A story about this — 1 year ago

WORTH CONSUMING!

You almost certainly don’t know the name, and that’s okay – let’s forget image and whatnot and just talk about the music.

Live, I was electrified. So I tuned into the MySpace tracks and was… horrified! By then the album was already ordered. Thankfully, it does sound much better on CD! However, I don’t think I’ve every tried so hard to get into an album. I like the songs, sometimes for the ‘tune’, sometimes the lyrics are Currie-brilliant, and yet… What I really dislike about this album is the over-production. Live, it was guitar and keyboard, drums and bass. Here – harps?! Effing bloody saxophones?!

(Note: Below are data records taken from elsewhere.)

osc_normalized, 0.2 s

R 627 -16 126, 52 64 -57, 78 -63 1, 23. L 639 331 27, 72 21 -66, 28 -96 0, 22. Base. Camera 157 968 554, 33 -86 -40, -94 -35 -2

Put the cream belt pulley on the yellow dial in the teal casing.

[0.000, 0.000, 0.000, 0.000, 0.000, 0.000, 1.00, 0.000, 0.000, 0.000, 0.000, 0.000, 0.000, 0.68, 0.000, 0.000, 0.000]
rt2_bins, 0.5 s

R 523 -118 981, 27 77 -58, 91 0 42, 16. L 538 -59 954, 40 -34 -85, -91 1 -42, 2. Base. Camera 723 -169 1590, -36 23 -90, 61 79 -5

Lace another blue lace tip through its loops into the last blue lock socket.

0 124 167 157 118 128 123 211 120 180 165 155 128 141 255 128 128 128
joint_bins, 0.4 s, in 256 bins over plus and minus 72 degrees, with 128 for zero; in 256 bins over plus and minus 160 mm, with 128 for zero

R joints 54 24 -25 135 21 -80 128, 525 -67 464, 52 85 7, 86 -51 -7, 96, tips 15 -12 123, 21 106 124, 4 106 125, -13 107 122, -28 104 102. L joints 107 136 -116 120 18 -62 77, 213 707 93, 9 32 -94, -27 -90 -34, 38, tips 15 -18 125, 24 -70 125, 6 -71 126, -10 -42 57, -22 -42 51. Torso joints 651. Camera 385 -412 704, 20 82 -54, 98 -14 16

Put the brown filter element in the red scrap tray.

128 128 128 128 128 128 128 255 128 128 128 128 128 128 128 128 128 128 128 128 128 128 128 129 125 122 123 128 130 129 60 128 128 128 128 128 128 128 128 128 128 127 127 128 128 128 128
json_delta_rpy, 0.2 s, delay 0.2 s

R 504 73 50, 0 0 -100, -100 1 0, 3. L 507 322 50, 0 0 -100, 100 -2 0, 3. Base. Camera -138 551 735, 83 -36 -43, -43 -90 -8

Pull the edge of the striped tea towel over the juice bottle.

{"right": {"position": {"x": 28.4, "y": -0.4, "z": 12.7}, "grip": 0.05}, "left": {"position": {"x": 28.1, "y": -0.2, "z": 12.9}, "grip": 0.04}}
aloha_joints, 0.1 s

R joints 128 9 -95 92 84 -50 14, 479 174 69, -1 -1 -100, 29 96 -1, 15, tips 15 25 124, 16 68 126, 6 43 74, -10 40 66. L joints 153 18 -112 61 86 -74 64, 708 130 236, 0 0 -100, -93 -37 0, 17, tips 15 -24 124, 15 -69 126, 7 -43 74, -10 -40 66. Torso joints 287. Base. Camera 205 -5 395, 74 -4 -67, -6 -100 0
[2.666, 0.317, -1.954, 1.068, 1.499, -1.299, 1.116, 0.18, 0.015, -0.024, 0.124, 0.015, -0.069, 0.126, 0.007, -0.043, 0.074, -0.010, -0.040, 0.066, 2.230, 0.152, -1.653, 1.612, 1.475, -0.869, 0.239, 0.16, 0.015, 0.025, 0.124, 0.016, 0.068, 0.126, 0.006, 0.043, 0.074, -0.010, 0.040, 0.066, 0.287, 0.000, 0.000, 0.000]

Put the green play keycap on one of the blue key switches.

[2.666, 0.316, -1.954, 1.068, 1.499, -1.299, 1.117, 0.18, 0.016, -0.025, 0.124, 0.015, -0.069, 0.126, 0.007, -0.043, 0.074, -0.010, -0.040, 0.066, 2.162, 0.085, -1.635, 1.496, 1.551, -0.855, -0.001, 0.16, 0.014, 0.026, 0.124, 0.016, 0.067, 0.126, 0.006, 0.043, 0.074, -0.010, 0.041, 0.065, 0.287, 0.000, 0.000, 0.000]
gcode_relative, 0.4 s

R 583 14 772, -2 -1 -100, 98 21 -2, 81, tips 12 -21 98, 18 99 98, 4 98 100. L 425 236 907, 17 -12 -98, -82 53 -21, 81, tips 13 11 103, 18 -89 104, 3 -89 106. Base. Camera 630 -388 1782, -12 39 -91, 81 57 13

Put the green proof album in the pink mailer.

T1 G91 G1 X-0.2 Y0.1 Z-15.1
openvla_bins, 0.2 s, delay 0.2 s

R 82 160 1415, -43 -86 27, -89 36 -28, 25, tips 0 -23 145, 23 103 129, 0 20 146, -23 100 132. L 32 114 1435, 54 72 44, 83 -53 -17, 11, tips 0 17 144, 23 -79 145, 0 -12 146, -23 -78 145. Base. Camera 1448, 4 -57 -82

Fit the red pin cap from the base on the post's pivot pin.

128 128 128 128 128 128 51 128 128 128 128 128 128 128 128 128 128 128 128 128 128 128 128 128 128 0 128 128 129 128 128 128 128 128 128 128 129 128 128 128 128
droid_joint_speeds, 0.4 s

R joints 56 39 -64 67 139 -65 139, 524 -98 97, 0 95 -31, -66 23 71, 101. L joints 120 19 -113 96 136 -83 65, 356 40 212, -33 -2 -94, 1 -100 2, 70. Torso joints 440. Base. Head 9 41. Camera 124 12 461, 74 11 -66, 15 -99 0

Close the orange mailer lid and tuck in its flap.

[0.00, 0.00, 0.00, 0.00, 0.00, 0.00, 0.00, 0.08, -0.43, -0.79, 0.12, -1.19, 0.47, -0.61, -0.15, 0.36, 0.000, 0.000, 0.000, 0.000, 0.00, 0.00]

I’ve almost overcome those pointless pitfalls – the songs really are very good, and I wanted to listen despite my hackles rising at the damn saxamaphone. Love is not a many-splendoured thing for this ‘Weegie wordsmith, but full of poison and thorns. I like! Never is JC so spot on than when the bitter vengence creeps into his voice. If I ever loved you, shouldn’t I be crying? – definitely the song to send after the break up! There is something eerie as hell in Where Did I Go? (I like to hurt you / without you ever knowing) with minor chords that send shivers down my spine – I love the picture it paints, one I can almost grasp! Keep listening, soon I shall understand!

It’s not all gloom. The tone stays pretty melancholic, but there’s something realistically sweet in You and me / Were never meant to be together / But you took off your dress / And something in that mess got changed forever

Alas, saxophones aside (really, if an album ever screamed for an acoustic version…!), there are still a few weak moments. The forum message boards asure me that Still in Love is the thematic lynchpin, but I don’t get it and find the whole thing a wailing dirge. And a man who has proved himself so lyrically gifted should never be rhyming ‘bread crust’ with anything, nor referencing Joan of Arc – repeatedly!!

All said and done, though, I find myself wanting to put this album on. Snatches of several songs float through my head at odd times, pulling me in totally.

And if that’s not enough, FULL kudos to a track highlighting the importance of punctuation: the political ‘I give up’ of No, Surrenderneeds that comma! And if I tell you this final track has been said to be the sucessor, 20 years on, to Nothing Ever Happens, perhaps you’ll even know who I’m talking about!

calypte
Edinburgh

Why I want to consume this — 2 years ago

Because I heard most of it live last night, and it was more beautiful, more heartfelt, more morosely cruel, than ever before. And it’s also the kind of thing you need up close and personal, to really listen to the lyrics.